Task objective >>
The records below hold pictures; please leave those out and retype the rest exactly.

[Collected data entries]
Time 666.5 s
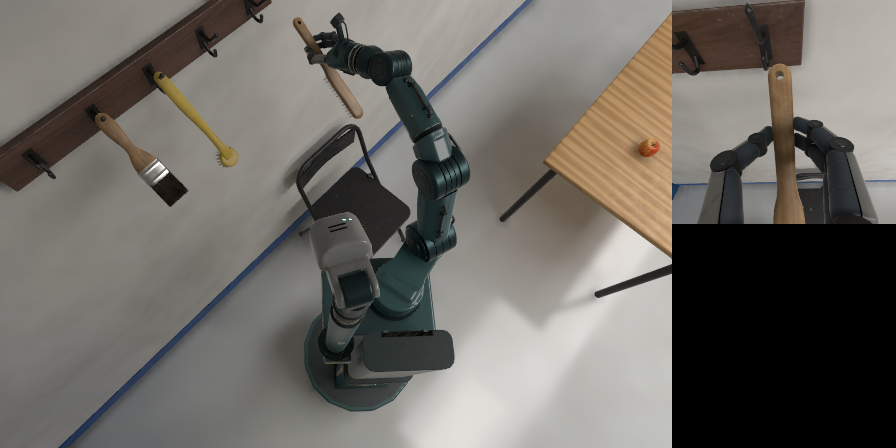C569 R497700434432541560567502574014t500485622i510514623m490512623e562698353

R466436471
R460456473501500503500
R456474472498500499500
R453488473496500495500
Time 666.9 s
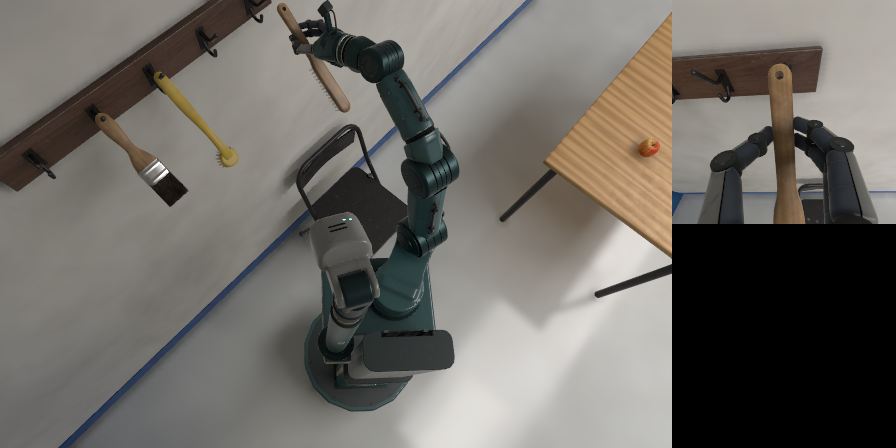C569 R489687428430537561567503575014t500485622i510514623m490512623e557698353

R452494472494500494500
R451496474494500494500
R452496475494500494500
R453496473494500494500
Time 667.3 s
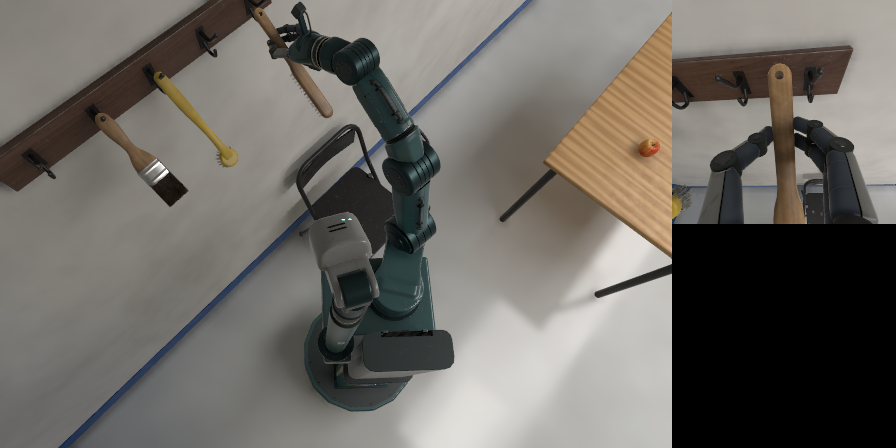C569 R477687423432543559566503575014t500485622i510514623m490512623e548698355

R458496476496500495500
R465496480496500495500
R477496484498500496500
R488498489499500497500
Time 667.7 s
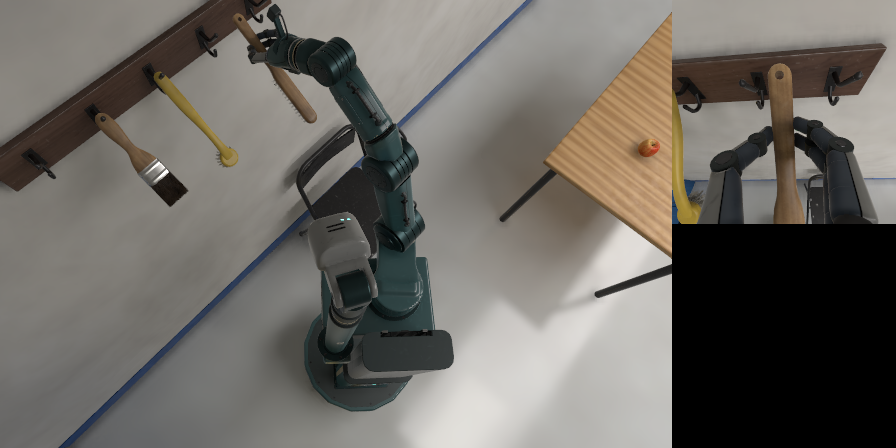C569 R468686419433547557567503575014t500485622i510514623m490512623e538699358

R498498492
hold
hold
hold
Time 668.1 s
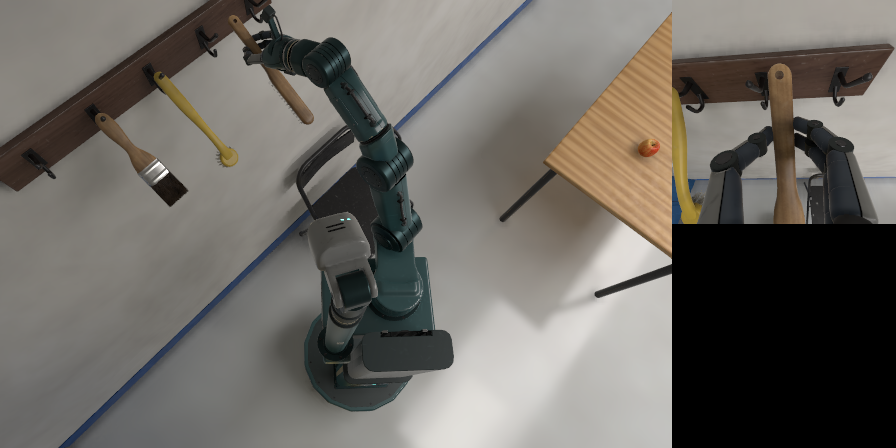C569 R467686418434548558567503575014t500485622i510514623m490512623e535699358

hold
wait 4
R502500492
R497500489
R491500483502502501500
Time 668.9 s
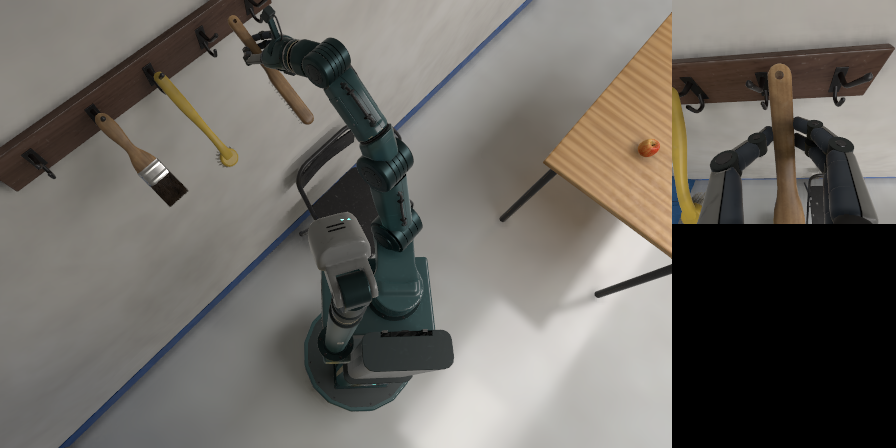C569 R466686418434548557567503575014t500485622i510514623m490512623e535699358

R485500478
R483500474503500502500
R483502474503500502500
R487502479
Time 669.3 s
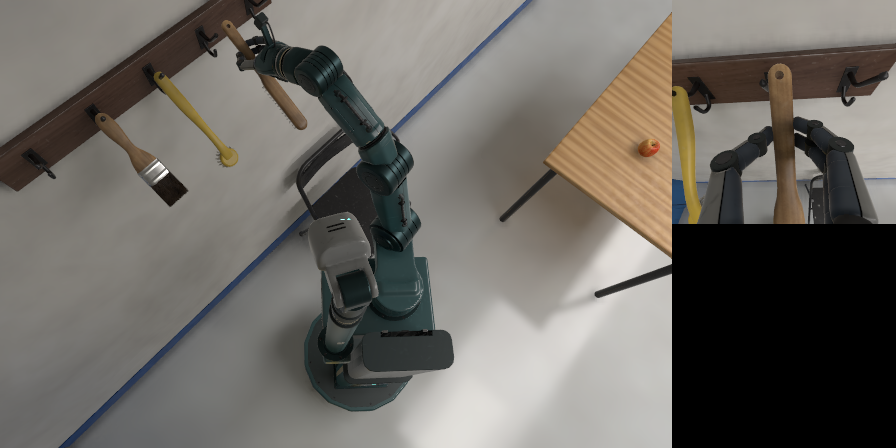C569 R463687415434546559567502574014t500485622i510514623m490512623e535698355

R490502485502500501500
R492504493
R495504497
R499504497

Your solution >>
Time 666.5 s
C569 R497700434432541560567502574014t500485622i510514623m490512623e562698353

R466436471
R460456473501500503500
R456474472498500499500
R453488473496500495500
Time 666.9 s
C569 R489687428430537561567503575014t500485622i510514623m490512623e557698353

R452494472494500494500
R451496474494500494500
R452496475494500494500
R453496473494500494500
Time 667.3 s
C569 R477687423432543559566503575014t500485622i510514623m490512623e548698355

R458496476496500495500
R465496480496500495500
R477496484498500496500
R488498489499500497500
Time 667.7 s
C569 R468686419433547557567503575014t500485622i510514623m490512623e538699358

R498498492
hold
hold
hold
Time 668.1 s
C569 R467686418434548558567503575014t500485622i510514623m490512623e535699358

hold
wait 4
R502500492
R497500489
R491500483502502501500
Time 668.9 s
C569 R466686418434548557567503575014t500485622i510514623m490512623e535699358

R485500478
R483500474503500502500
R483502474503500502500
R487502479
Time 669.3 s
C569 R463687415434546559567502574014t500485622i510514623m490512623e535698355

R490502485502500501500
R492504493
R495504497
R499504497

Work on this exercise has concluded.